Yerli Otomobil TOGG’un CEO’su Gürcan Karakaş, otomotiv sanayisinin büyük bir hızla mobilite ekosistemine dönüştüğünü, TOGG olarak bu dönüşümün bir parçası olmak üzere yola çıktıklarını söyledi.
TEKNOFEST Havacılık, Uzay ve Teknoloji Festivali dahilinde gerçekleşen Take Off Uluslararası Girişim Zirvesi'nde konuşan yerli otomobil TOGG’un CEO’su Gürcan Karakaş, otomotiv sanayisinin büyük bir hızla mobilite ekosistemine dönüştüğünü, TOGG olarak bu dönüşümün bir parçası olmak üzere yola çıktıklarını söyledi.
İLGİNİZİ ÇEKEBİLİR
Yerli Otomobil TOGG’un CEO’su Açıklamalarda Bulundu
Fikri ve sınai mülkiyeti % 100 Türkiye'ye ait küresel bir markayı ortaya çıkarmak ve Türk mobilite ekosisteminin çekirdeğini oluşturmak hedefi ile planlar doğrultusunda adım adım ilerlediklerini belirten Gürcan Karakaş;
"2018 yılında başlayan ve 2033’e kadar sürecek olan 15 yıllık bir iş planı yaptık. Bu planın çerçevesini işinin ehli bir ekiple destekliyoruz. Mobilite ekosistemimizin merkezi olan Gemlik Tesisimizi, ‘Akıllı’, ‘Çevre Dostu’ ve ‘Aynı Çatı Altında’ gibi pek çok niteliği ile ‘Bir Fabrikadan Daha Fazlası’ olarak tanımlıyoruz. Bir yandan buradaki çalışmalarımız hızla devam ederken, diğer yandan mühendislik ve geliştirme tarafında da hız kesmeden faaliyetlerimizi sürdürüyoruz." diye konuştu.
Yerli Otomobil TOGG 10 Start-UP İle Beraber Çalışıyor
TOGG’un mobilite ekosistemi içinde başka firmalar ile özellikle de start-up’larla iş birliği yapmanın oldukça önemli bir yer tuttuğunu vurgulayan CEO Gürcan Karakaş, sözlerine şöyle devam etti:
”Bugünün otomobil dünyası ürün konseptini oluşturma, aracı geliştirme, üretme, satış ve sonrasındaki işleyişlerle ilgileniyor. Bizim işimiz ise başkalarının işinin bittiği yerde başlıyor çünkü biz otomobili yeni nesil akıllı bir mobilite cihazına dönüştürüyoruz.

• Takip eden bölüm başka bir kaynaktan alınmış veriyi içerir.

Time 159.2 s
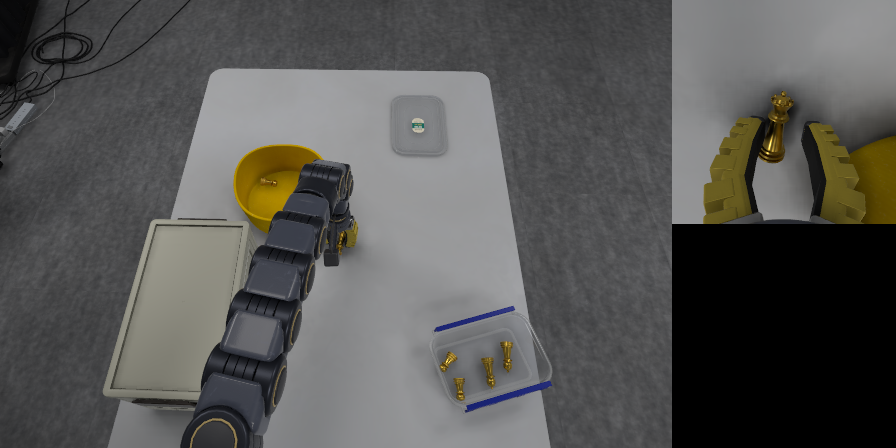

Buradaki dönüşüm için yeni yetkinliklere sahip olan tedarikçiler ve iş ortaklarına ihtiyacımız var. Çünkü veri bazlı iş modelleri bu yeni dünyada çok önemli ve müthiş bir potansiyel. 2035'ten itibaren kârlılık havuzunun yüzde 40-50’sinin bu dünyadan geleceği öngörülüyor.
İLGİNİZİ ÇEKEBİLİR
Yolculuğumuz içinde, tüm geliştirme süreçlerimizde bulabilirsek tercihen Türkiye’den, bulamazsak dünyanın neresinde ise en iyileri bulup işbirliği yapıyoruz, yapmaya devam edeceğiz.
Özellikle ‘smart living’ akıllı yaşam diye tabir ettiğimiz alandaki bağlantılı teknolojilere hizmet edecek çözümler üreten ve yine ‘disruptive’ dediğimiz, oyunun kuralını değiştirecek, ezberleri bozacak alanlarda adım atan start-uplar radarımızda. Şimdiye kadar kullanıcı odaklı, akıllı, empatik, bağlantılı, otonom, paylaşımlı ve elektrikli mobilite kavramlarımızı temsil eden use-case mobility değer zincirimize katkı sağlayacağını düşündüğümüz yüzde 85’i Türkiye’den 220 start-up’ı inceledik, 125 start-up ile görüştük, 24 start-up ile anlaşmalar yaptık ve 10 start-up ile birlikte çalışıyoruz. Türkiye’deki mobilite ekosistemini start-up’larla birlikte dönüştürüyoruz.” ifadelerine değindi.